Please click here to read all liners published on this story
--TCS: See indications of growth returning to mid-sized, large accounts 
--CONTEXT: Comments by TCS management at post-earnings concall with analysts 
--TCS: Entering FY27 with confidence with respect to orders 
--TCS: Positive on international business growth in FY27 
--TCS: Employee restructuring programme has been completed 
--TCS: Working closely with Anthropic, will announce partnership very soon 
--TCS: Impact of geopolitical tensions limited to travel, transport industry 
--TCS: Will not shy away from investments for growth, profitability 
--TCS: Most headwinds are behind co, by and large 
--TCS: Deals being renewed on time, by and large

 

By Shakshi Jain and Anand JC

 

NEW DELHI – Tata Consultancy Services Ltd. has entered the financial year 2026-27 (Apr-Mar) with confidence, where it comes to order flow and traction in services, the management of the information technology services major said in a post-earnings conference call with analysts Thursday.

 

"We've a good orderbook getting into FY27...Our new-age services are also gaining traction.

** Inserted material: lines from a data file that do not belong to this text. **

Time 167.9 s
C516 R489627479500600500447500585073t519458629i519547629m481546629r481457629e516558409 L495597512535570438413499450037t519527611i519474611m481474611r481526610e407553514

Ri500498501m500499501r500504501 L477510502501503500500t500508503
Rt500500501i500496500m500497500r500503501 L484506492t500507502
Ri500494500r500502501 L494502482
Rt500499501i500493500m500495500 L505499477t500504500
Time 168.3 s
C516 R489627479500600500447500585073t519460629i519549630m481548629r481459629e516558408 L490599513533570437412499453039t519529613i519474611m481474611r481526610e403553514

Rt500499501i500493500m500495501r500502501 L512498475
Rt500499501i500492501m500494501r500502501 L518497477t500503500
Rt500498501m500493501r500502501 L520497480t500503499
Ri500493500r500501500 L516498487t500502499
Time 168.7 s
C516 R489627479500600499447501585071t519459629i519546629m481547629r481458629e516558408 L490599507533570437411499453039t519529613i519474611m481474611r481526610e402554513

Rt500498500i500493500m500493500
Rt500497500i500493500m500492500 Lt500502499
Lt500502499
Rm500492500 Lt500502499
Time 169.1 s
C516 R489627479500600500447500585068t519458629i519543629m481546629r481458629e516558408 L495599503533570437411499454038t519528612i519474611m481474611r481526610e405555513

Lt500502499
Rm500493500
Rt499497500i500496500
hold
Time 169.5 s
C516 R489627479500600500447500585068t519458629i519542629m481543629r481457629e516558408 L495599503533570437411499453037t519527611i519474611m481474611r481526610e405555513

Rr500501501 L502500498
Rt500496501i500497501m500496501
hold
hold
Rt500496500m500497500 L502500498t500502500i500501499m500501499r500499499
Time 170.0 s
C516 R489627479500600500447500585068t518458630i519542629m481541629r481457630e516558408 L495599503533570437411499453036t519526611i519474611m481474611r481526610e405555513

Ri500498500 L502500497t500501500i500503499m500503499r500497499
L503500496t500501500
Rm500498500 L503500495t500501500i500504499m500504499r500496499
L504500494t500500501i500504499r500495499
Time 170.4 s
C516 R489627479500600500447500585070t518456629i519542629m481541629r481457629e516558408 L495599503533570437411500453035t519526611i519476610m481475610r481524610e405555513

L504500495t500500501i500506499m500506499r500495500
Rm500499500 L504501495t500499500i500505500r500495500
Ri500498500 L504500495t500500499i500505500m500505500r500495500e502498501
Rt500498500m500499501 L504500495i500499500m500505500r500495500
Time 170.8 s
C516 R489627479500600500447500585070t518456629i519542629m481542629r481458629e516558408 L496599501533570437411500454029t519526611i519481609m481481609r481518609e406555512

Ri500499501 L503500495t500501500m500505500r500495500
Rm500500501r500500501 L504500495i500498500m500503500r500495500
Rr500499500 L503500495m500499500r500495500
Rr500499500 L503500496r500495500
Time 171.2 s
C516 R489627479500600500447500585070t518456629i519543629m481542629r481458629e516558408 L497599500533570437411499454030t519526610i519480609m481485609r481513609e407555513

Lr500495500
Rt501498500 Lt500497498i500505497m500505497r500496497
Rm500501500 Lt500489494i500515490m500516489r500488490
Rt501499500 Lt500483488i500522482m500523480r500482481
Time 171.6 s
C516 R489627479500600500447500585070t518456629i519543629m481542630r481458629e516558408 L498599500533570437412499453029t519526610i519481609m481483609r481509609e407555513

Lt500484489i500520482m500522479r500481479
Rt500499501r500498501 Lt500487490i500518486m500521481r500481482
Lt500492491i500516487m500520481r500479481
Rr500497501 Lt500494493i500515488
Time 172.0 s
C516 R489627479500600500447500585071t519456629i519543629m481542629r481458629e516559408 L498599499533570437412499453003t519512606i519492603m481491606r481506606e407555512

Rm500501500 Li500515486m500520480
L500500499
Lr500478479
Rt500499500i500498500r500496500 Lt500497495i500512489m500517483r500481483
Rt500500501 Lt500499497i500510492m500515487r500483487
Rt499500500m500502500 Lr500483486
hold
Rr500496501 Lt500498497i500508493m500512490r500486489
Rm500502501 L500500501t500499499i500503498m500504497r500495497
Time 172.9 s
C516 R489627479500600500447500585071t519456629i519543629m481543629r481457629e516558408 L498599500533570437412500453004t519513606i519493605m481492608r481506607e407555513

So, overall we're getting into the next year (FY27) with a lot of positivity and confidence," Chief Executive Officer and Managing Director K. Krithivasan said. He said the company is also positive on growth in its international business.

 

The sector bellwether's total contract value for the March quarter was $12 billion and that for the full year was $40.7 billion. It signed three mega deals during the quarter and five such deals during FY26.

 

The company added two new clients during the year in the $100 million-plus club, nine clients in the $50 million-plus category, and 65 clients in the $1 million-plus band. This speaks of the early signs of stability and growth returning to mid-sized and large accounts, Krithivasan said.

 

Krithivasan said the impact of the war in West Asia is so far limited to the company's work in the region and to some extent the travel and transportation industry. However, if tensions persist, the impact may be seen in other areas, he said.  

 

According to Krithivasan, the company is now past all known client-specific headwinds. "By and large, most of the headwinds we know... are behind us, except few that may come up or that we have already accounted for...But I think most of the issues are behind us."

 

The chief executive added that deals are seeing largely on-time renewals. Krithivasan said the company's employee restructuring programme, which was undertaken in FY26, is now done.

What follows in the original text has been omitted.